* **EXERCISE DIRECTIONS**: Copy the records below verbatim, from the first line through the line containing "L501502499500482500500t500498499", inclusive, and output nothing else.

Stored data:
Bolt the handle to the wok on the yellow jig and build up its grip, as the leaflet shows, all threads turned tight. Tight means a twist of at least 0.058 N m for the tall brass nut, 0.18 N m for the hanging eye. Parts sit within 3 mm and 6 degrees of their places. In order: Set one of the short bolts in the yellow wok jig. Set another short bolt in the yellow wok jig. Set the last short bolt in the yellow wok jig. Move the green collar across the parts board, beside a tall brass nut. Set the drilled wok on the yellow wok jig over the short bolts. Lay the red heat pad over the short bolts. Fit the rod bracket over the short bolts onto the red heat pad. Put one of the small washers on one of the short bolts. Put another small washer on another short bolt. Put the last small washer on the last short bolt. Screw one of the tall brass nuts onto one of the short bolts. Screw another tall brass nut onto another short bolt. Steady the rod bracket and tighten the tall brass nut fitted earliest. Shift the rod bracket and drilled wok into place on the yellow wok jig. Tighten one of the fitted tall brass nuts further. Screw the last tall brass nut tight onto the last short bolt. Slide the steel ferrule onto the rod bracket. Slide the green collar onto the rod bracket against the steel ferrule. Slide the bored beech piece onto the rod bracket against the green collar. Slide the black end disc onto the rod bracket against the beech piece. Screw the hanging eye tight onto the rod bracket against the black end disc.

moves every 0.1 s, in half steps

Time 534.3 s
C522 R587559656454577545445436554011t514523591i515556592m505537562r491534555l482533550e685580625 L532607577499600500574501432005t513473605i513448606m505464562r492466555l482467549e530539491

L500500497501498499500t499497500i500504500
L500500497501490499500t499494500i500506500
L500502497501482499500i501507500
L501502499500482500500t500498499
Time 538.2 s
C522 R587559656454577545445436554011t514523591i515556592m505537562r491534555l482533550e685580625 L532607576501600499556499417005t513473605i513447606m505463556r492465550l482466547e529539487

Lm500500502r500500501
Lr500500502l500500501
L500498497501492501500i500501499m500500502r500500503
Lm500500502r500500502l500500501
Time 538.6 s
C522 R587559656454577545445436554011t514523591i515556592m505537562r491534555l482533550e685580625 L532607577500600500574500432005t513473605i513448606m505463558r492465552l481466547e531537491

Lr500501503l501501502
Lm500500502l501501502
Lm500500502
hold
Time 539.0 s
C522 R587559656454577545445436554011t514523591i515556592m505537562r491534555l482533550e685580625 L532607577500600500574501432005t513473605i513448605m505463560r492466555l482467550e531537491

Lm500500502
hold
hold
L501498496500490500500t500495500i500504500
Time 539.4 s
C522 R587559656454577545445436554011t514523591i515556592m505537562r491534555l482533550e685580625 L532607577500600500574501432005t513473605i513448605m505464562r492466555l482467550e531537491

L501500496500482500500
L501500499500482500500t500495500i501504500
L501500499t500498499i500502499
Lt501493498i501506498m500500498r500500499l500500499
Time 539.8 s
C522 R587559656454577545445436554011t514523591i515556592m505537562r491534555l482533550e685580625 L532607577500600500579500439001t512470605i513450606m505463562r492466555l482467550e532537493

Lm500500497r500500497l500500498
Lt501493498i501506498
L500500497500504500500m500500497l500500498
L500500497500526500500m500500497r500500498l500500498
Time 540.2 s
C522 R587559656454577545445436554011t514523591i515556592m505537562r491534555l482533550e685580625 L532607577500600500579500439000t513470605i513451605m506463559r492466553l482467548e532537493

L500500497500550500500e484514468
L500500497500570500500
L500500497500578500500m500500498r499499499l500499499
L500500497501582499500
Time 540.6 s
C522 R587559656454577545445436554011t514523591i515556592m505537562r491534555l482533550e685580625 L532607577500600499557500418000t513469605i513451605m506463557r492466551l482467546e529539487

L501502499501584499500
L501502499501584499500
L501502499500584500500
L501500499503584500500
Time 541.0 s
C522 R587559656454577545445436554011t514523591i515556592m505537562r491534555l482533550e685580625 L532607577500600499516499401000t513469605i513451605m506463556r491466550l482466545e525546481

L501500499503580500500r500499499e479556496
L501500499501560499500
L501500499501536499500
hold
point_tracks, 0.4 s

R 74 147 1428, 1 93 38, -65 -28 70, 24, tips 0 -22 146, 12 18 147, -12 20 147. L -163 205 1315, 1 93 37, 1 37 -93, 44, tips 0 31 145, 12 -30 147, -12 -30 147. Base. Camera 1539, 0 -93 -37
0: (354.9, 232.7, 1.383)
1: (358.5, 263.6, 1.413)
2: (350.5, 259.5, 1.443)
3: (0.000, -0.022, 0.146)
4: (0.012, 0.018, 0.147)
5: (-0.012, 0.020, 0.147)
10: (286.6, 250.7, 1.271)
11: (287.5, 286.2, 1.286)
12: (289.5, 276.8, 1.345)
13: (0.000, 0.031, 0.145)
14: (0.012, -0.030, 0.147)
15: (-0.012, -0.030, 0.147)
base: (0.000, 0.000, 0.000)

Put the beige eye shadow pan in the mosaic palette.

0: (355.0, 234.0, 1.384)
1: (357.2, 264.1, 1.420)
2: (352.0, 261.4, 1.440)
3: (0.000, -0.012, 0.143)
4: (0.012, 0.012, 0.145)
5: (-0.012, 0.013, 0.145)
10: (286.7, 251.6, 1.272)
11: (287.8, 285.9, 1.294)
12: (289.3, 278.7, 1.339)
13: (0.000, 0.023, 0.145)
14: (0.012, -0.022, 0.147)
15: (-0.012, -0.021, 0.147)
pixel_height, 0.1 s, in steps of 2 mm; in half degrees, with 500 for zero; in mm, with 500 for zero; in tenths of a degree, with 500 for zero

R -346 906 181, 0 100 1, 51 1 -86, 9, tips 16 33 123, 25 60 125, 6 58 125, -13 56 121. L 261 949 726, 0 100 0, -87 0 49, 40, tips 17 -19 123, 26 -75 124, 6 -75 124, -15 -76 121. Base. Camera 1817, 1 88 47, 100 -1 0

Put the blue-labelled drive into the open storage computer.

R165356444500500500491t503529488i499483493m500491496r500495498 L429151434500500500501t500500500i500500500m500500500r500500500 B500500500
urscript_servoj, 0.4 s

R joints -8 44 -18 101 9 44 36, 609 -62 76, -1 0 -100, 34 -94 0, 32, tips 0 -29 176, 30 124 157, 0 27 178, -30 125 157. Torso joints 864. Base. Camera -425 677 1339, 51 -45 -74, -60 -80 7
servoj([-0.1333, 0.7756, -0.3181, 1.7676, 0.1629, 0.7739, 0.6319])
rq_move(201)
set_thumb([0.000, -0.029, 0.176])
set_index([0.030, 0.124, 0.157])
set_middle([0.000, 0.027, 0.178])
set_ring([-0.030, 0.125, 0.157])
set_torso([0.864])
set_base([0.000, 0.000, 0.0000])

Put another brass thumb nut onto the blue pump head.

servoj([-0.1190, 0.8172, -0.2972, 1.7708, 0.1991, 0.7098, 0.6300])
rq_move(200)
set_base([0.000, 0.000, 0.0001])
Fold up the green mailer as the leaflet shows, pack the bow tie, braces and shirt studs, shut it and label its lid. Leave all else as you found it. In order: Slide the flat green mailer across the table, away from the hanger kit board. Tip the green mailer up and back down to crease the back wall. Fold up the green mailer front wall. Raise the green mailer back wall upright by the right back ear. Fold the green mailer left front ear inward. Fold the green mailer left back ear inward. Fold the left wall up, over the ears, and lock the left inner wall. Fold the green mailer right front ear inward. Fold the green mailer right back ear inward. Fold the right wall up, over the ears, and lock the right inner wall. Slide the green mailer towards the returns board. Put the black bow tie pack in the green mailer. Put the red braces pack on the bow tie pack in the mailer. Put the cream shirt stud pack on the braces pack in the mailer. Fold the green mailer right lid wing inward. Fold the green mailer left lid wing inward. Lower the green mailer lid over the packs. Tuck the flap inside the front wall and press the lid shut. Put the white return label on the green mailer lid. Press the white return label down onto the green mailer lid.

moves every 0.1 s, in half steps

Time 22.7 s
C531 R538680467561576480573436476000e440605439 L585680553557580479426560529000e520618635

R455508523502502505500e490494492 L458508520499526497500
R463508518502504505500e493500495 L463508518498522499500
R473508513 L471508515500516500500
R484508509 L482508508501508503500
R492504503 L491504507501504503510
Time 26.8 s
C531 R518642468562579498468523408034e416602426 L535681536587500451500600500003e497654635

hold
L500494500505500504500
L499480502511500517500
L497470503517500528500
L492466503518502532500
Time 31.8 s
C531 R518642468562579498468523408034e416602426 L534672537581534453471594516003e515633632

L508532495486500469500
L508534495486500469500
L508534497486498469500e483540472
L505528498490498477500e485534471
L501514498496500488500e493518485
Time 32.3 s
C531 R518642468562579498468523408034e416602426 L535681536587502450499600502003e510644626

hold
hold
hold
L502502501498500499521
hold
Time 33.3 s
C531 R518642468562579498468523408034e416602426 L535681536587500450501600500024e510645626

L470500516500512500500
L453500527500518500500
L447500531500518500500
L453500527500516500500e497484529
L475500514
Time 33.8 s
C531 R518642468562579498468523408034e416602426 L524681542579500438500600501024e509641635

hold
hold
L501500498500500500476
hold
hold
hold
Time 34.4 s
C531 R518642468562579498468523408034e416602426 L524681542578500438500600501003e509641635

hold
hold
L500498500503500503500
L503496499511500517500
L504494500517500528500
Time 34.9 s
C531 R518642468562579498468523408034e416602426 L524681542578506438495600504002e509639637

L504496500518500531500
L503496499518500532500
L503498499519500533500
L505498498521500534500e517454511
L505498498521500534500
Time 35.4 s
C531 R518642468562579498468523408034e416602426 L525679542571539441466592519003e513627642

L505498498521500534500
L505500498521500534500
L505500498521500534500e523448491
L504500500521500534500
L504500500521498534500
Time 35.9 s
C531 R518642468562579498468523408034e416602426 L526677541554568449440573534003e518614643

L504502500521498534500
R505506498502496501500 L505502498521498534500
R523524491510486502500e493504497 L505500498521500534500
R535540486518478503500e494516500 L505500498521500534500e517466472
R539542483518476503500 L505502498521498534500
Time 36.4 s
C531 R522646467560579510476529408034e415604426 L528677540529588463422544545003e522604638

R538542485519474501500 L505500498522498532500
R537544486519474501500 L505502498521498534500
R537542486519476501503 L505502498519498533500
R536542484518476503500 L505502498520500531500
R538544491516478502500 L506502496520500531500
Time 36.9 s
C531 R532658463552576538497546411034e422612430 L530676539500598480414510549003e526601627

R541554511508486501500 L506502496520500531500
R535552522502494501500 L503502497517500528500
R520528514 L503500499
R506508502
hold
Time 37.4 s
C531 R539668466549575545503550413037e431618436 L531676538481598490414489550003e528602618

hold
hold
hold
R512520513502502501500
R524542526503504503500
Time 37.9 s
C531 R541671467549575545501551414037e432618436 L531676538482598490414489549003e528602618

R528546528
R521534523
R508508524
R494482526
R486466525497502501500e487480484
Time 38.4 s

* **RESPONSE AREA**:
Bolt the handle to the wok on the yellow jig and build up its grip, as the leaflet shows, all threads turned tight. Tight means a twist of at least 0.058 N m for the tall brass nut, 0.18 N m for the hanging eye. Parts sit within 3 mm and 6 degrees of their places. In order: Set one of the short bolts in the yellow wok jig. Set another short bolt in the yellow wok jig. Set the last short bolt in the yellow wok jig. Move the green collar across the parts board, beside a tall brass nut. Set the drilled wok on the yellow wok jig over the short bolts. Lay the red heat pad over the short bolts. Fit the rod bracket over the short bolts onto the red heat pad. Put one of the small washers on one of the short bolts. Put another small washer on another short bolt. Put the last small washer on the last short bolt. Screw one of the tall brass nuts onto one of the short bolts. Screw another tall brass nut onto another short bolt. Steady the rod bracket and tighten the tall brass nut fitted earliest. Shift the rod bracket and drilled wok into place on the yellow wok jig. Tighten one of the fitted tall brass nuts further. Screw the last tall brass nut tight onto the last short bolt. Slide the steel ferrule onto the rod bracket. Slide the green collar onto the rod bracket against the steel ferrule. Slide the bored beech piece onto the rod bracket against the green collar. Slide the black end disc onto the rod bracket against the beech piece. Screw the hanging eye tight onto the rod bracket against the black end disc.

moves every 0.1 s, in half steps

Time 534.3 s
C522 R587559656454577545445436554011t514523591i515556592m505537562r491534555l482533550e685580625 L532607577499600500574501432005t513473605i513448606m505464562r492466555l482467549e530539491

L500500497501498499500t499497500i500504500
L500500497501490499500t499494500i500506500
L500502497501482499500i501507500
L501502499500482500500t500498499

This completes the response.